Перед тем, как закрылись двери, я услышала, что Канарейка прощебетала:
- И всё же я считаю, что это так неосмотрительно – влюбляться фее в человека. Но так романтично… И я впервые видела разделение души… Это тоже очень романтично…
Так, поторопись Марина. Тебе нельзя терять ни минуты. Я подошла к секретеру, откупорила чернильницу и взяла перо, но сколько ни искала – не смогла найти бумаги. Наверное, этот нахальный колдун всё извёл на любовные письма! Ах да, у меня же есть, на чём написать послание…

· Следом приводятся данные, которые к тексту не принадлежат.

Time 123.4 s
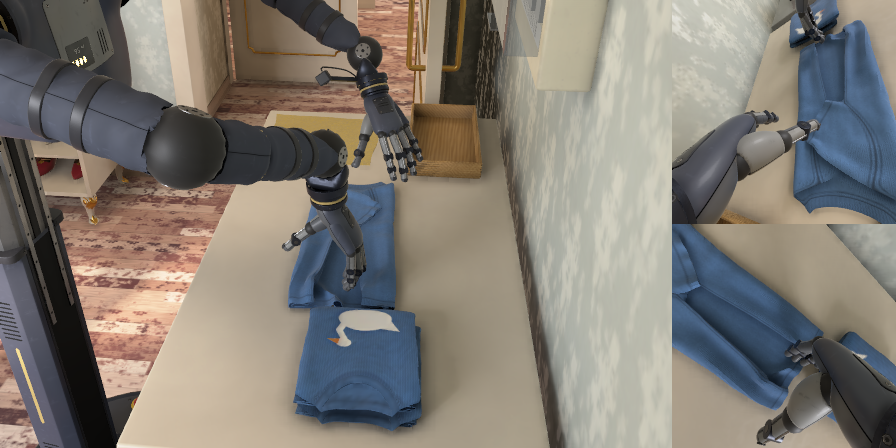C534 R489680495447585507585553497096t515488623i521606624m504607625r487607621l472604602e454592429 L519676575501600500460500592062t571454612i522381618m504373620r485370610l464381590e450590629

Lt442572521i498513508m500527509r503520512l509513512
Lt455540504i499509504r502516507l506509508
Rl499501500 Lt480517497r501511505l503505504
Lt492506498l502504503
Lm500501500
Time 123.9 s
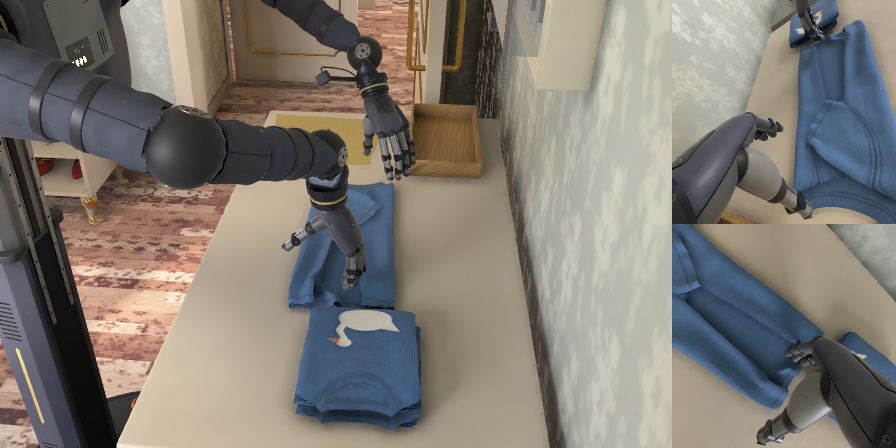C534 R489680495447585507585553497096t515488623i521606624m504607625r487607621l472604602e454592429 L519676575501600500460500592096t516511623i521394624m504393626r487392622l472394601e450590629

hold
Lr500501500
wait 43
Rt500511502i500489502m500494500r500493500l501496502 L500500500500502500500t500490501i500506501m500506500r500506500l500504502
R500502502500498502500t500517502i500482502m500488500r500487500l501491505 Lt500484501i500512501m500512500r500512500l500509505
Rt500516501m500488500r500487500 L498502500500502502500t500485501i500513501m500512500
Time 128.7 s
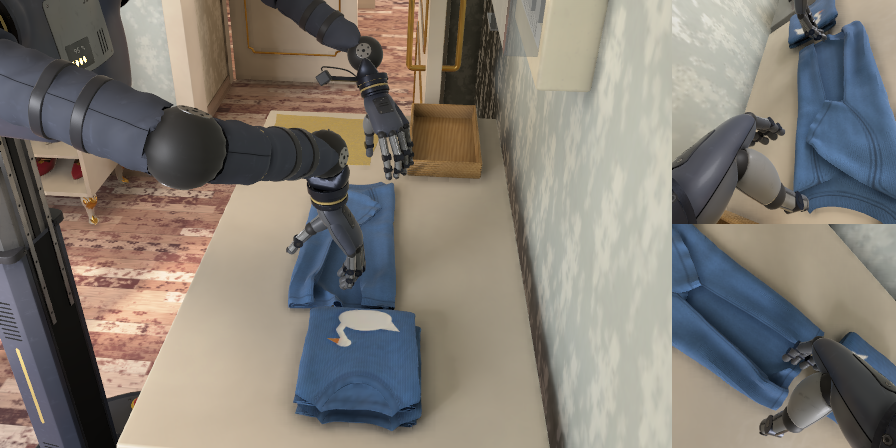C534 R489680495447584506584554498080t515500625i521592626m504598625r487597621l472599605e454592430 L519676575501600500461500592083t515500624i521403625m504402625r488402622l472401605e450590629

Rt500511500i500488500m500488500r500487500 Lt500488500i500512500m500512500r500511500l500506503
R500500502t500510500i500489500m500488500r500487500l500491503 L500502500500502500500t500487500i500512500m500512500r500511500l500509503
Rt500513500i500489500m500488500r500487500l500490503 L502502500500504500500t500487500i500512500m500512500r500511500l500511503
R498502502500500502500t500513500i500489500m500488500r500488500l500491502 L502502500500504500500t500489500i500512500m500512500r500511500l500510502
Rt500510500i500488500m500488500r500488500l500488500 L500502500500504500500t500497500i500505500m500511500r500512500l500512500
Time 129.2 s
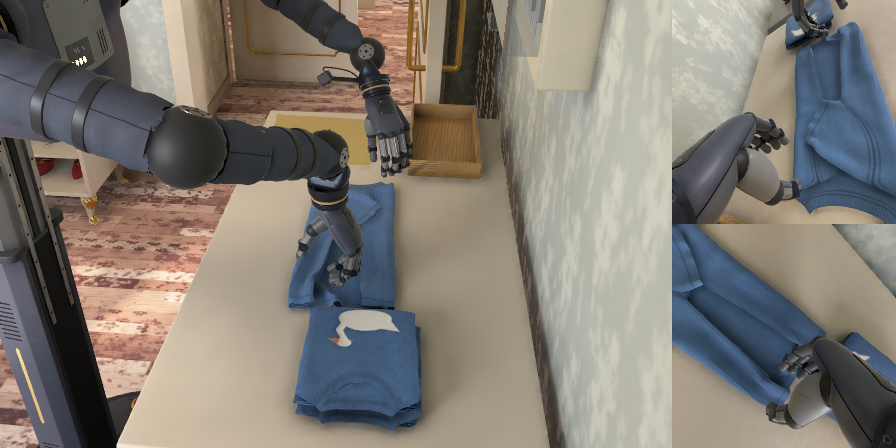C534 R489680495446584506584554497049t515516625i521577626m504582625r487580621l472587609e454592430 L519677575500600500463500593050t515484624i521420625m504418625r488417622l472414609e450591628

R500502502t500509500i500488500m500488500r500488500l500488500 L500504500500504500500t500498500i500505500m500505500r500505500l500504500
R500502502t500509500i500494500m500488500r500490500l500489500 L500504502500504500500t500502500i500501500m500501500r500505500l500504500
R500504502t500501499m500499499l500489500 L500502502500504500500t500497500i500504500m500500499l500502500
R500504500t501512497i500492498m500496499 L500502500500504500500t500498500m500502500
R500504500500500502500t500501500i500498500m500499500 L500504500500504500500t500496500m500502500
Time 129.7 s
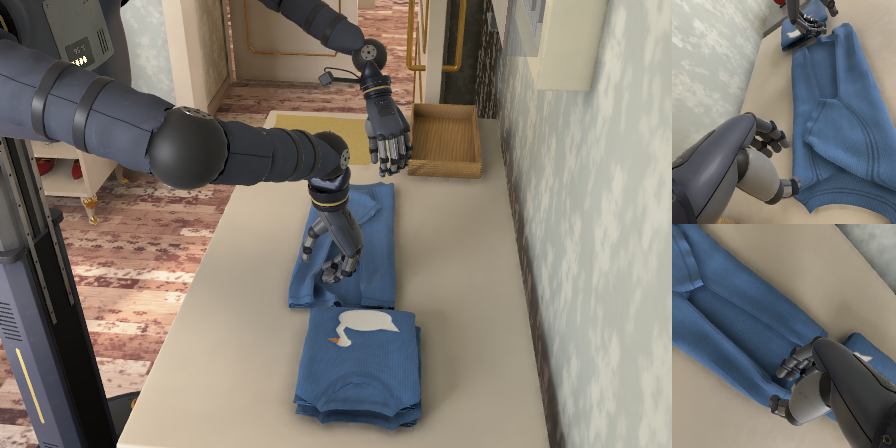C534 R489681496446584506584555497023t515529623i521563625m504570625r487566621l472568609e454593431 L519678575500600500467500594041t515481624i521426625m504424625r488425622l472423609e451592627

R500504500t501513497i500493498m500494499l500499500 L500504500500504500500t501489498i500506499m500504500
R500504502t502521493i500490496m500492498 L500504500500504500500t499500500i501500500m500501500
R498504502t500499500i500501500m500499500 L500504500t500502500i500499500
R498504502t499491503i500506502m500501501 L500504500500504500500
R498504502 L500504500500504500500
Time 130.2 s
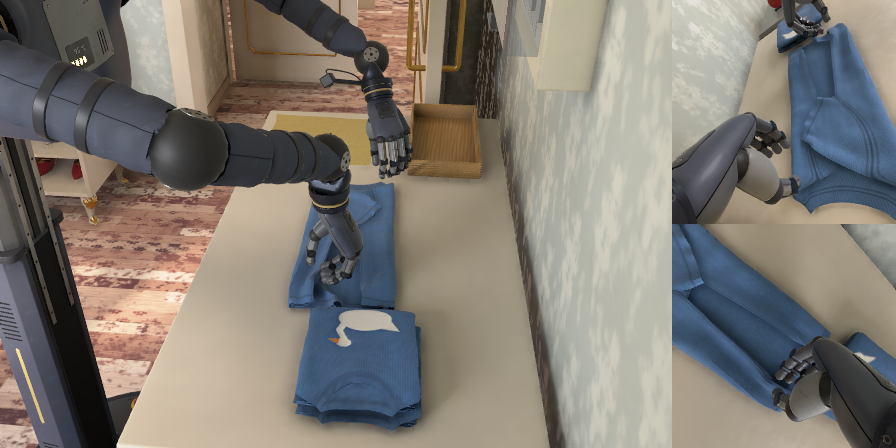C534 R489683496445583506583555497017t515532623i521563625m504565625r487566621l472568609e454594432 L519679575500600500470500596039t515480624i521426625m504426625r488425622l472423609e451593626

Я достала из-за пазухи договор о продаже замка и, перевернув листы на чистую сторону, принялась писать письмо Брайеру. Гусиным пером это было не так-то просто сделать, я постоянно ставила кляксы и рвала бумагу, к тому же, не могла написать всё так, как хотела, потому что мне не хватало знаний языка, на котором говорили в Швабене. Я могла писать только простыми, примитивными фразами, и это дико злило.
Исписав три листа, я так и не сказала главного. Написала, что я - Марина Крошкина, а не фея, что Карабос – это Симилла, что она и Мертен убили короля, отравив его драже, что Анька никогда не была в Швабене, что это я принесла её сумочку и фонарик, что мы с Брайером разминулись в сто лет, и что Брайеру не следует отправлять меня домой, когда я его разбужу. Не надо геройствовать, не надо отпускать меня…
Тут я остановилась, застыв с пером на весу, и на лист бумаги шлёпнулась очередная жирная клякса.
Всё верно, я напишу обо всём, Брайер прочтёт и… и не отправит меня назад. Та Марина Крошкина не проедет под Круглым мостом, не вернётся обратно и не попадёт на сто лет назад… И тогда спасти Брайера будет некому… Канарейка просто не справится…
Как всё запутано с этим временем! И кто же знает его законы?
А может, нет никаких законов? Если я уже нарушила законы этого мира, как могу надеяться, что они существуют…
Тогда… тогда…
Просто нельзя ничего менять. Нельзя – ничего – менять.
Надо написать, кто убийца, кто виноват, а про фею… то есть про меня – молчать.